Emotional labour distribution. As discussed separately, uneven distribution of emotional labour creates a power dynamic where the person doing less of the relationship maintenance work has more resources, energy, time, mental space, available for their own needs and interests.

Why CNM communities sometimes miss this

Polyamory's emphasis on consent and communication can inadvertently create blind spots around power. If everyone has consented to an arrangement, the argument goes, the arrangement is ethical. But consent given from a position of significant structural disadvantage, by someone who doesn't know what's typical, who is economically dependent, who lacks the social capital to effectively negotiate, is different from genuinely free consent.

The person with more power in a relationship often can't see the imbalance clearly. They've consented to the same arrangement; from their position it looks mutual. The experience of the person in the less powerful position is different and may not be fully visible.

Couple privilege as a systematic form

Couple privilege, the structural advantages that established couples maintain when entering CNM, is one of the most discussed power dynamics in polyamory communities. It refers to the tendency for couples to hold and use power in ways that serve the couple's interests at the expense of outside partners' interests and agency.

This isn't a character flaw, it's a structural feature of how couples have organised themselves that persists into CNM. The couple controls the primary resource (access to each member), holds the veto power (can collectively decide to close the arrangement), maintains the primary social and practical infrastructure, and has typically designed the CNM structure to suit its needs.
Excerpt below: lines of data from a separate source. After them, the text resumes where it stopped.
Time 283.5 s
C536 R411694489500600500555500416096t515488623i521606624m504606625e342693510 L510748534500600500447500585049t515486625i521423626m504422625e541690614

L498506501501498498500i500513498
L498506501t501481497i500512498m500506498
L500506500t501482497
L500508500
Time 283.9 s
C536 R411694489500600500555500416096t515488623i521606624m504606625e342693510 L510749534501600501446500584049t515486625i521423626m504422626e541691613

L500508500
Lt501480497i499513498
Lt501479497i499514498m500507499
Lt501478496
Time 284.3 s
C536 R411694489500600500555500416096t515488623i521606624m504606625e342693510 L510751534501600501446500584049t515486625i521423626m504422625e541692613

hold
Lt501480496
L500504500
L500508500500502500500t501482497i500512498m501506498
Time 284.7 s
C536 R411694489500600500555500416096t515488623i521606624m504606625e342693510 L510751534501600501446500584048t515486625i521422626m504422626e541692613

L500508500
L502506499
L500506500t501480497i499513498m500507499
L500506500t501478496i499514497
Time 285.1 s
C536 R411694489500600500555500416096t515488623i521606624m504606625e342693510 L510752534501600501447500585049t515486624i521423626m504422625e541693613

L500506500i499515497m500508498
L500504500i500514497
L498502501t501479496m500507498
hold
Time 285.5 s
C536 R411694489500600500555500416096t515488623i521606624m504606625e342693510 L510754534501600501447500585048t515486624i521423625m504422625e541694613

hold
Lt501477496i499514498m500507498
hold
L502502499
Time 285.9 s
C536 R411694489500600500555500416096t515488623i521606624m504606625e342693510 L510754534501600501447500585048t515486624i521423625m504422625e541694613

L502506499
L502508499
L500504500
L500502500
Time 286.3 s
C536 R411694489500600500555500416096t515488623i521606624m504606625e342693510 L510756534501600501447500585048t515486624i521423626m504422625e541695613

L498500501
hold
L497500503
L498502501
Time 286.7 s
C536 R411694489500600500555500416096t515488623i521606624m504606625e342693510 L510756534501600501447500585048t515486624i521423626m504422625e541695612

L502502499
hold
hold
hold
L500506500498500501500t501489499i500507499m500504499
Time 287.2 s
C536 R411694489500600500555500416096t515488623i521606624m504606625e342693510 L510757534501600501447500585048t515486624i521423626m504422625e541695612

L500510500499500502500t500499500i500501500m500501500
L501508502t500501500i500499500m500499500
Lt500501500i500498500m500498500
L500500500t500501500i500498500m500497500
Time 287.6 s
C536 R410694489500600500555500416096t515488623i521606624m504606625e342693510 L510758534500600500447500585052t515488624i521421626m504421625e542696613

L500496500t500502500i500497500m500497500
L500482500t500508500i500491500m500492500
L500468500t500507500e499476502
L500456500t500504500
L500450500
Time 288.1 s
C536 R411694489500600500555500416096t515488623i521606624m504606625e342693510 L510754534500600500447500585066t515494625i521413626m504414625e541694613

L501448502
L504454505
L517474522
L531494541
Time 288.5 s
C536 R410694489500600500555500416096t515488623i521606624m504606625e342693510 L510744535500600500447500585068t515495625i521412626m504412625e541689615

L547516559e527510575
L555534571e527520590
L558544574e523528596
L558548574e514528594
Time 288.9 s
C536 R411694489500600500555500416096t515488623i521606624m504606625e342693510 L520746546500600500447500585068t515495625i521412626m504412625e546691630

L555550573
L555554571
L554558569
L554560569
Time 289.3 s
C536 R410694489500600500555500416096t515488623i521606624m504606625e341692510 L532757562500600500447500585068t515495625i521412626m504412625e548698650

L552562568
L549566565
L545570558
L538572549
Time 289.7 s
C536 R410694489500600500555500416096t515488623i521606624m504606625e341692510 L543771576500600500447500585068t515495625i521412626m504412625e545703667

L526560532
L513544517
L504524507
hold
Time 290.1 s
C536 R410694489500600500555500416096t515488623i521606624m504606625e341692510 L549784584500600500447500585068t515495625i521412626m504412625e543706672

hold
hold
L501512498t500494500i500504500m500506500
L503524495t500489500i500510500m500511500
Acknowledging this and actively working against it, rather than assuming that good intentions eliminate its effects, is what distinguishes couples who practice CNM ethically from those who don't.

Using power responsibly

The relevant standard isn't the absence of power differentials, these are rarely fully absent. It's whether the person with more power is actively working to manage it responsibly: naming the asymmetry, working against using their advantage in self-serving ways, ensuring that less-powerful parties have accurate information to make their own choices, and genuinely attending to the interests of all parties rather than only those whose interests they happen to share.

The person with more experience should be actively helping less experienced partners understand CNM on their own terms, not just their own. The established couple should be actively examining how its structural advantages affect outside partners. The higher-earning partner should be examining how economic dependence affects their partner's ability to negotiate freely.

This is more effortful than the passive version of "we all consented." It's also what ethical CNM actually requires.